Note: If you want to do outlier detection then don't label the data by (< 14000) condition. Allow the OneClassSVM to find the outlier by looking training features only.


The OneClassSVM is an unsupervised algorithm that is supposed to learn the normal data distribution. This means that the algorithm will model the boundaries of areas of high likelihood for your data points to be drawn from.

Even though you know which points are outliers, the SVM will only know that there is roughly a proportion of outliers of nu, therefore the 14000 boundary is not intuitive at all in terms of distribution.

What the SVM will do that explains your multiple lines is:

  • If you have a hole in what you consider the "normal zone" - let's say as an example you have no data points between 2560 and 2985 - the SVM can decide that this is an area of low likelihood for your distribution and therefore build two vectors to exclude it from the learned normal distribution.

  • At the opposite, if you have several points clustered together above 14000, since the SVM has no clue this is supposed to be the anomalous zone, it can detect a zone of high likelihood for the data points to be drawn from, and build two vectors to include it in the learned normal distribution.

Now regarding your metrics:

  • You probably have an imbalanced dataset since we are talking about anomaly detection (otherwise it makes no sense!), so you should not use global accuracy here because it is misleading.

  • There is one thing that should alert you: The train AUC is very low, while the test AUC very high and this is not normal. So your algorithm poorly learns the target normal distribution.

The high test AUC can be explained, but first let's use some notations:

  • The real normal data distribution will be called *the target normal distribution", in the sense that you want to learn it. It is the interval [0;14000[
  • The real anomalous area (cannot talk about a distribution in this setting) will be called "the target anomaly area". It is the interval [14000;+infinity[
  • The learned normal distribution will be called the "learned normal distribution", obviously.
  • The learned anomalous area will be called the "learned anomalous area"

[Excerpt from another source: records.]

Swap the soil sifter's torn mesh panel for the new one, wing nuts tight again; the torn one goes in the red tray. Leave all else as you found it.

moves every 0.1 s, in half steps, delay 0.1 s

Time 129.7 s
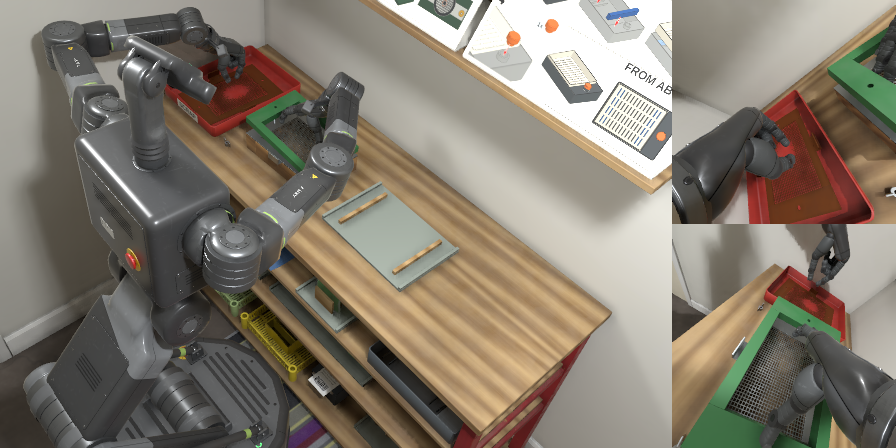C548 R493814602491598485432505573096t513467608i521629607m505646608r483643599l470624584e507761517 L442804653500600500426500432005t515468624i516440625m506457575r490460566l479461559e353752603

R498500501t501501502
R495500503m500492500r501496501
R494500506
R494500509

So the learned distribution consists in small clusters around areas of higher training data density. Since you (supposedly) have a few outliers and a lot of normal points, the learned distribution still intersects well with the target normal distribution, but not with the target anomalous area, where only a few areas will belong to the learned normal distribution. You can verify this on your graph: there are only a few vectors in the target anomalous area.

Now when you apply the algorithm on the test set, it is not likely that a point from the test set in the target anomalous area falls into the intersection of the learned normal distribution and the target anomalous area, because this intersection is very small. But this is only due to the small number of data points in this anomalous area, not to a successful learning process. Hence these points will still be labeled as anomalies and you get a misleading high AUC score.

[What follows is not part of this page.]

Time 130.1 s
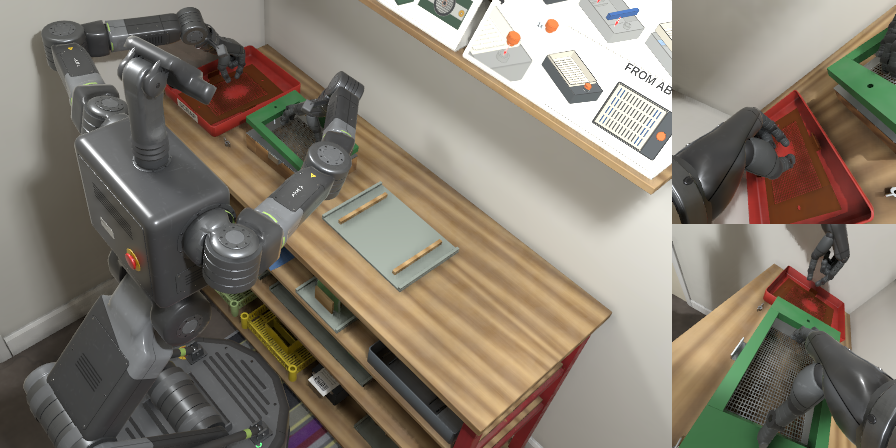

At the contrary, the target normal distribution and the learned normal distribution intersects correctly, because there was more data points to learn from. So most of the normal points in the test set are classified correctly.

To sum up, your algorithm learns a completely different distribution from what you excpected. You can try to use a higher gamma value to smooth the kernels. but you will probably not avoid the classification of the areas of higher density above 14000 as normal data points. So watch out for the train AUC!

It would be very interesting to investigate these statements with graphs, you could as an example plot the [14000; +infinity[ zone, highlight the decision function boundaries and plot train and test set data points. You should get confirmation of what I am saying above (I will do it later and add the graphs if I find some time!)